Profile Image for Larrry G .
169 reviews15 followers
June 9, 2025
Plenty more questions than answers abound for the AILarrry to elucidate:
Why is the title "The July Ghost”? My paranormal AI insinuates this is due to the writer probably almost but not quite bumping into any number of ghosts of the months as he parlays his way through the various vulnerable ladies’ more material assets.
Why not call it the pragmatic grammar ghost? Good question. Certainly, a speculative spectral spectacle is succinctly posited. Legions of philosophers and semanticists will bloodbath over whether "is dead" - a continual present tense - implies a continued tense presence.
Is this a particularly scary ghost story? Very much so. There is gratuitous impromptu screaming that is so frightfully delayed from any ghostly encounters due to the shock of being quite unable to presciently express emotions in the actual present presence. Not to mention the multiple overlapping rebound affairs, together with children atop baggage as well.
Can ghosts really pass through walls or objects? Not the civilized ones. Note the landlady presumedly has freshly locked the back gate to protect the living dead from further splatterment, thus necessitating the aspirational apparitional tree climbing and the like.
Why is the writer (character) such a bad reader of tea leaves? He gets his tea and leaves the scene, or perhaps should. Clearly, it is very indicative that should an eerily smiling kiddo-ghosty attempt to bogart your luggage, it is high time to flee the scene, pragmatically leaving any baggage behind in the lurch. Yet we are left with the feeling that he will continue to mess this up significantly enough such as to warrant a sequel.
Profile Image for Debi Cates.
516 reviews36 followers
June 7, 2025
This is a ghost story that isn't scary. What is, is sad and humane.
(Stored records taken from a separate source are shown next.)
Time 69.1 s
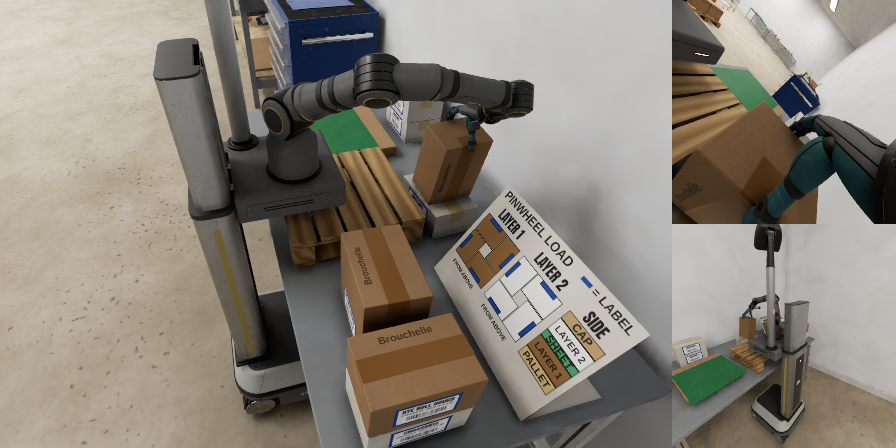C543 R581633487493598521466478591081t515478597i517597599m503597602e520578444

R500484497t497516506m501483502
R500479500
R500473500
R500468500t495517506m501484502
Of the stories we've been reading in the Black Water 2: More Tales of the Fantastic anthology, this story was the most contemporary feeling and the least "fantastical." The story is about grief.

It's a story I'll remember long after some of the other stories' details have faded.
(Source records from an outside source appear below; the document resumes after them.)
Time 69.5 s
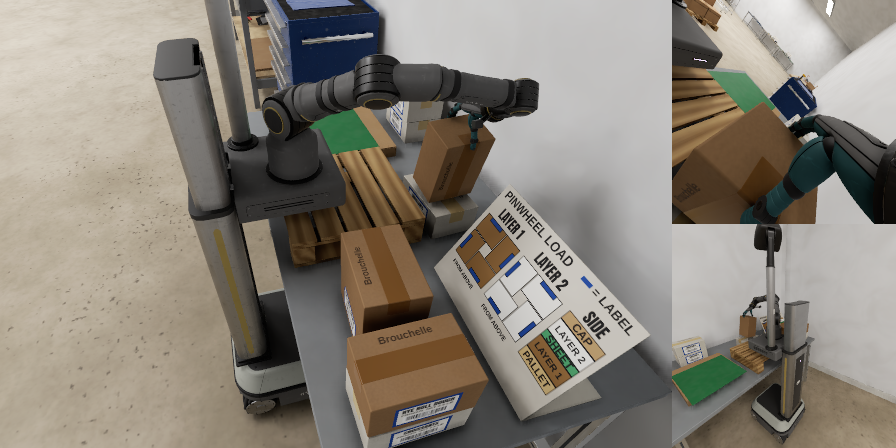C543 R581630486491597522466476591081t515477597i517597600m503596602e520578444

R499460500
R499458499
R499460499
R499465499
Join The Short Story Club group here https://www.goodreads.com/group/show/...
Profile Image for George Ilsley.
Author 12 books328 followers
June 9, 2025
A different sort of ghost story, offering a kind of slightly surreal haunting; and oddly believable.

There's a few layers operating here, because the "man" (the protagonist) is telling the story to a woman at a party, a story of another woman at another party who became his landlord. The story he tells is slightly "bowdlerized" (a word rarely encountered these days) in order to make an impression on the new woman, who might become his new landlord — if everything works out.

One has to wonder what might happen next, that is, how much is this man the vehicle for events, if he is a medium of some sort — or perhaps a charming liar.

I rather enjoyed this peculiar ghost story.
Profile Image for Petergiaquinta.
701 reviews134 followers
January 2, 2026
Maybe the first thing I've ever read by Byatt? Interesting spin on the ghost story...I made a bunch of notes planning to say something about possible Hamlet influences, and then I never followed through.